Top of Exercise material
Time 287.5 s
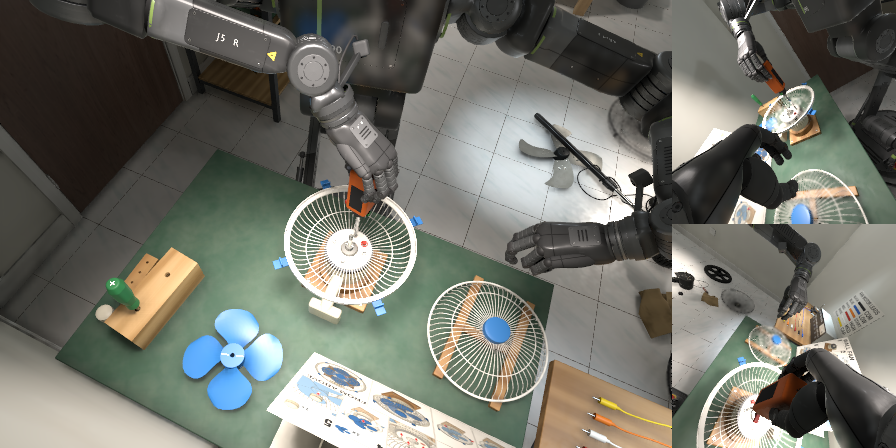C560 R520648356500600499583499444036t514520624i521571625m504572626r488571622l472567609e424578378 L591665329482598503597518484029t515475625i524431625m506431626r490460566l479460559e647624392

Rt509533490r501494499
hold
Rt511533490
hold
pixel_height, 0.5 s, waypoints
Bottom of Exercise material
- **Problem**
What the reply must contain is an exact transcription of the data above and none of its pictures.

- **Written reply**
Time 287.5 s
C560 R520648356500600499583499444036t514520624i521571625m504572626r488571622l472567609e424578378 L591665329482598503597518484029t515475625i524431625m506431626r490460566l479460559e647624392

Rt509533490r501494499
hold
Rt511533490
hold
pixel_height, 0.5 s, waypoints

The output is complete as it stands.